Mr. Martin is the director of the International Study Centre of Applied Psychology whose main purpose is to “test and develop certain of the hypotheses set forth” in his book. He hopes to get help from psychologists and able laymen in his testing and to learn more of what he elects to call, alter Jung, ‘the deep unconscious.'”
Out of the tangle of terms and names, he has done his best to select the best and give them their correct meaning, so we have the psyche, the conscious and [the] deep unconscious, the autonomous complex, archetypal images and themes, the transforming symbol and all the word and thought tools of a system which he admits is in need of much more development and texting (sic) – all proposed work aimed hopefully at developing more insight into human mental processes.

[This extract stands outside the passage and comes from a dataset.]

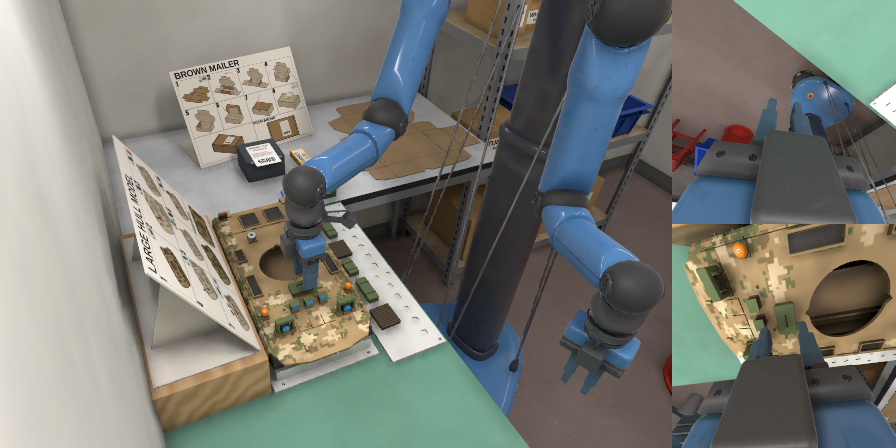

Apparently believing that the deep unconscious is the source of all religious inspiration and the “mythos” of the many religions, he looks to it as the source of several quite different things. But when he quotes three pages of comment on seeing what we know in Huna as “the Light” or of things we at once assign to the High Self, we run into old friends, so to speak – not into his deep unconscious but into our Superconscious, and there is a world of difference.
His discussion of world conditions and dangers and probabilities, after Toynbee, are most interesting and informative as well as a little frightening.
From the work of T.S. Eliot he quotes and shows the poet trying to describe his insights and higher inspirations as well as his darker soul struggles.
A very thought provoking book and one whose many quotations I have enjoyed as well as his efforts to lay before the reader a system of study.